Cold email is not an easy tool to use correctly. For some – those who get it right – it can be a great way to develop leads that become customers or clients. For those who do not take the time to learn how to write cold email it can be an expensive waste of time and money.

If you are considering trying cold email yourself, it will be up to you to decide how successful it will be as it will be up to you to decide whether you are willing to take the time to learn how to write a cold email, and to execute all the steps involved in doing so. Well, are you? If so, then read on to get some helpful hints to get you started on the right track.

Cold emailing

Research Your Prospect

One current definition loose definition of spam email – but one that is often used by most spam filters – is an email sent to a person you have never contacted before that is not directed specifically to them – ie; personalized – and is in no way relevant to them. If you buy an email list and then proceed to blindly send a message to every name on the list, then you are not cold emailing, you are spamming.

Cold emails have to be sent to a specific person, using their name, and offer something that could be of value to them. This means researching your prospect and their business and being reasonably sure that what you offer is something that they may be interested in.

Failing to do this is one of the biggest reasons a cold email campaign falls flat. If, by some miracle, a blanket cold email makes it passed the intended recipient’s spam filter it will still be dismissed instantly, as who would ever want to consider doing business with someone who couldn’t even be bothered to find out their name and what they do?

To Template or Not to Template?

Because learning how to write cold emails is something many people struggle with it is tempting to make use of one of the many cold email templates you can find almost everywhere you turn. But that’s the problem; too many people end up using them.

Here is a case in point. There is a popular cold email template out there – available in several different wordings but all following the same basic premise. The template is a series of short cold emails asking to be pointed in the right direction, to be given the email address of the ‘appropriate person’.

Perhaps this was not a bad idea once, but these emails are now failing to pass corporate spam filters due to the sheer volume of people now sending almost the exact same template. So making use of it is a futile waste of time (and resources)

As hard as it is, write your own cold emails. Or, if you despair that you will never master how to write cold emails, hire someone who can do it for you.

Cold email for email marketing

Send Your Cold Emails From a Warm Domain

You have written a great cold email, one that will apply to your prospects directly. You’ve done your research and know a little about each recipient. Your copy is original. Everything looks great.
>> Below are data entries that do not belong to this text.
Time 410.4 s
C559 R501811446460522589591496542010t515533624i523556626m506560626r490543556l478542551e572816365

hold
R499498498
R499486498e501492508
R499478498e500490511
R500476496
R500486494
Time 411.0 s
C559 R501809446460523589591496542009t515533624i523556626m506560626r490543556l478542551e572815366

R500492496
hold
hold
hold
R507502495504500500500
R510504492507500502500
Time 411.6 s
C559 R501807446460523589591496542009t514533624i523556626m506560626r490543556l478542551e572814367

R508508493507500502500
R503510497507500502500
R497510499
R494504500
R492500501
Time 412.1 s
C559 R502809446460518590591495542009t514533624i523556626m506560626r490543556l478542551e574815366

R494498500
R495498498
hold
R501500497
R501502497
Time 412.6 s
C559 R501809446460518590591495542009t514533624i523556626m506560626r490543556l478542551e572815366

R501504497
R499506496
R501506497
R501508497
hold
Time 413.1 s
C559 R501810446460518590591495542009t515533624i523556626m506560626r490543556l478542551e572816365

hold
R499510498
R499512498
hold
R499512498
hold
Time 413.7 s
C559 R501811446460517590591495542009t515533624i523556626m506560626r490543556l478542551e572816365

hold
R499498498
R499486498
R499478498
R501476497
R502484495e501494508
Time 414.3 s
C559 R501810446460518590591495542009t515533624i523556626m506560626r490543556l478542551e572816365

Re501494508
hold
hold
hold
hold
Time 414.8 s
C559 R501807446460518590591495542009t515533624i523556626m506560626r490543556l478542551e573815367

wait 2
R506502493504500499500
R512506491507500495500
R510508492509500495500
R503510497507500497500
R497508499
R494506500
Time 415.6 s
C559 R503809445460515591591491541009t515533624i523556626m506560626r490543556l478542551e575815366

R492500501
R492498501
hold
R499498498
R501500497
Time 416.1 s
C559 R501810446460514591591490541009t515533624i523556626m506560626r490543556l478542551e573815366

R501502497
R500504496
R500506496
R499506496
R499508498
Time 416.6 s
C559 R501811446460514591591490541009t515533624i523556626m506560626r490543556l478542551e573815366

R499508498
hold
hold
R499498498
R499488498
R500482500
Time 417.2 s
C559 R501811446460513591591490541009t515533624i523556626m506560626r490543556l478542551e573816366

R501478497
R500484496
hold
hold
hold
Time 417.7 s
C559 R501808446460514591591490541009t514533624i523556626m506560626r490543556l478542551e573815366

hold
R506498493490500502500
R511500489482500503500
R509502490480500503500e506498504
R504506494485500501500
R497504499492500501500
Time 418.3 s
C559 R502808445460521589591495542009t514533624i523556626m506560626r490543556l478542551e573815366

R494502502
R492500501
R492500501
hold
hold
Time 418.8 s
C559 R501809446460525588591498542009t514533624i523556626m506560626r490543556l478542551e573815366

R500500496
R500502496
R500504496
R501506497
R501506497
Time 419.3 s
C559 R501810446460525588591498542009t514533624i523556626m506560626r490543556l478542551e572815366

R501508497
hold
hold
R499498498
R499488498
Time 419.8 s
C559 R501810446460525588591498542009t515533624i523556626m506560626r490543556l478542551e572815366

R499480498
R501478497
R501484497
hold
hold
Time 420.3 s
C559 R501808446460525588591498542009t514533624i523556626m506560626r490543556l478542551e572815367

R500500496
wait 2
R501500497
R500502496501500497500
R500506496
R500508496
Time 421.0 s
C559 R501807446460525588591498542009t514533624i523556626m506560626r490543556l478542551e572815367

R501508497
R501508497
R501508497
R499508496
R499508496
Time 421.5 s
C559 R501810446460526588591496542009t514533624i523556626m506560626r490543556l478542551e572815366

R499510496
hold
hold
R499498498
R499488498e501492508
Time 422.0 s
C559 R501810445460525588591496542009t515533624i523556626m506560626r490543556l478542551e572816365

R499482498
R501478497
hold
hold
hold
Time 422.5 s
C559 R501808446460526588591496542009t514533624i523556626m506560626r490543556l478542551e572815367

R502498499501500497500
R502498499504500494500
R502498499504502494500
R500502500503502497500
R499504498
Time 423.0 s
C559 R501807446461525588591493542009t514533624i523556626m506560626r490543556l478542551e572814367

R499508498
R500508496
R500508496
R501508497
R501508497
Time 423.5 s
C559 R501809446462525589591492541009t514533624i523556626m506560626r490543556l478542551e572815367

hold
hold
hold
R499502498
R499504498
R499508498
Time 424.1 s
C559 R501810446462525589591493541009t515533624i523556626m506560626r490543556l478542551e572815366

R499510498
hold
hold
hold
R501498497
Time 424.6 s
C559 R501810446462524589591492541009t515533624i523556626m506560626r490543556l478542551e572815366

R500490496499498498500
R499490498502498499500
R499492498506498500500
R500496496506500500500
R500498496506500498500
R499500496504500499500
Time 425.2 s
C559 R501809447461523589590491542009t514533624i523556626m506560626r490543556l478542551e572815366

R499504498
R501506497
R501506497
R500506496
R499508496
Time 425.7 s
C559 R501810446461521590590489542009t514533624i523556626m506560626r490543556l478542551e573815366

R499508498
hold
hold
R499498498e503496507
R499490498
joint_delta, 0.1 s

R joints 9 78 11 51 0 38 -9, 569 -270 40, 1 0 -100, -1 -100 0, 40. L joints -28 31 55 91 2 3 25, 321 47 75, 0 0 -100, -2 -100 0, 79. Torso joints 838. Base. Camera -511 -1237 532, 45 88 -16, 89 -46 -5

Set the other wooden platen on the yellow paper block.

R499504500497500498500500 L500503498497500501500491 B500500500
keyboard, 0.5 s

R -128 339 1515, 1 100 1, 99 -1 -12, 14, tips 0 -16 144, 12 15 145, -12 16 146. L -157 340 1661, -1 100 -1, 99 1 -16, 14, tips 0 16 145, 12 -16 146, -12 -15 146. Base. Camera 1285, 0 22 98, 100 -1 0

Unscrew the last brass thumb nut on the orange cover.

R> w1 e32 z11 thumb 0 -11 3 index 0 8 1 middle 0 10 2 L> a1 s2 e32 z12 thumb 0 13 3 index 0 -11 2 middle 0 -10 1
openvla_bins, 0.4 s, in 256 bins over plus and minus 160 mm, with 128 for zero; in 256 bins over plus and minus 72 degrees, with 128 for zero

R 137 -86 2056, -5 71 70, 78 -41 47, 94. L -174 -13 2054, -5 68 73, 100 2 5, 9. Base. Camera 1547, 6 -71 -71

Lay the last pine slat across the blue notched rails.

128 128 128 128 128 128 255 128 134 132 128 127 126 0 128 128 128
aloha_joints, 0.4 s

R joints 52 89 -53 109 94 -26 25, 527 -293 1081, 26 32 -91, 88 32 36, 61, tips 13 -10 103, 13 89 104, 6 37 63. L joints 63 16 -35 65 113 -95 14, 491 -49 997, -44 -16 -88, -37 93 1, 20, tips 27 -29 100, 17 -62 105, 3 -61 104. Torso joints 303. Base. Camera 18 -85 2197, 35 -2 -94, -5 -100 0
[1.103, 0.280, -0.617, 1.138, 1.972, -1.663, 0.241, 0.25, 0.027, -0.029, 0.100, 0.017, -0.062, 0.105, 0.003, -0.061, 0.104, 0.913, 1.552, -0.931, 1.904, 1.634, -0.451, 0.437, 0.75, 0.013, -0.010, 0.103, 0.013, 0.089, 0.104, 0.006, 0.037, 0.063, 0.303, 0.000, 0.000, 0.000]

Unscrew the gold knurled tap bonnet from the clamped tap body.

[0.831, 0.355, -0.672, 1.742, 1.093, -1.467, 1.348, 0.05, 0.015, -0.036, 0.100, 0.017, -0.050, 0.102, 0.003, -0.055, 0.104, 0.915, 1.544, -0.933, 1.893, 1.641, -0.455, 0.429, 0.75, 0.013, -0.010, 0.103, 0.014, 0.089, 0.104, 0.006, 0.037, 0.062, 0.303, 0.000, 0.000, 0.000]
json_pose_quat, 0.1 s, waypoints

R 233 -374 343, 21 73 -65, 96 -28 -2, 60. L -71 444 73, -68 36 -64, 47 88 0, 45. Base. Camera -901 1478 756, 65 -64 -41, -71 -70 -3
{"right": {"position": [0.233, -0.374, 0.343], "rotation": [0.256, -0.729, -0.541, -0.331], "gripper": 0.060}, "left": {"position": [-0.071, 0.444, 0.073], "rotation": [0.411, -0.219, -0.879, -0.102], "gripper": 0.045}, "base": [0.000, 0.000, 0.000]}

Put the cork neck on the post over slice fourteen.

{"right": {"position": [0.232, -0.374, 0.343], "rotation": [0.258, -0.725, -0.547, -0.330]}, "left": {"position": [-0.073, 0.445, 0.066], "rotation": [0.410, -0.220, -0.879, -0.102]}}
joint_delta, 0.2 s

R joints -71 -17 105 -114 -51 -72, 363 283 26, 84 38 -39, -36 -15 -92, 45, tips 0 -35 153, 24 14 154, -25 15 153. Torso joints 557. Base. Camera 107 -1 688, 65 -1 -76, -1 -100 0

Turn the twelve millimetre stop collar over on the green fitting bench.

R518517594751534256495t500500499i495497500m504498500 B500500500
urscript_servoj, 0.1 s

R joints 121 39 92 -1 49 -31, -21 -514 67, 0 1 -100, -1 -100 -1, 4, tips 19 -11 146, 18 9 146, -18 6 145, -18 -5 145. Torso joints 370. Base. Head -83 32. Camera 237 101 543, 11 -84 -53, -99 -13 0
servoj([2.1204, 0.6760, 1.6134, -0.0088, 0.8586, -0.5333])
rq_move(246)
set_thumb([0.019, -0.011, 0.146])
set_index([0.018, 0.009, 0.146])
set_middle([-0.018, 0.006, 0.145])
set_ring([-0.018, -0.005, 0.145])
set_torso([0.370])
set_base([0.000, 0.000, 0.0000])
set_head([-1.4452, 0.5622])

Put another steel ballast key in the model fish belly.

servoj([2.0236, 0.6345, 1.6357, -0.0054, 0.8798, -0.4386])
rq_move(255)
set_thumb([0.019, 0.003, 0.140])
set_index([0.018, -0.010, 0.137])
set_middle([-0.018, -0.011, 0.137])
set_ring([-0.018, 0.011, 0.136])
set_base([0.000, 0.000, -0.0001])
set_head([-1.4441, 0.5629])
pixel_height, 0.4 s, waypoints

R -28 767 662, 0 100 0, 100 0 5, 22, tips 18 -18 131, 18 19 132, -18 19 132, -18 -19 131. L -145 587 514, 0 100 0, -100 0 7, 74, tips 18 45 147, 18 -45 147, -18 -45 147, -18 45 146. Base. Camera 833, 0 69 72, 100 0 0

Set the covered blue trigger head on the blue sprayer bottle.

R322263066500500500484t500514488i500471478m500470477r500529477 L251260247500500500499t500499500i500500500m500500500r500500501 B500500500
But then you make the mistake of sending these emails from a brand new email domain you just obtained for the purpose of this campaign. Sorry to tell you, but as hard as you have worked it’s probable that your cold email campaign will still fail.

That’s because email providers and their spam filters usually take a dim view of email sent from a brand new email domain, and will take an even dimmer view of one that seems in any way promotional. So as hard as you have worked if you do not take the time to warm up your email domain – or if you use one that has been used to send questionable messages in the past – it will be almost certainly doomed to failure from the start.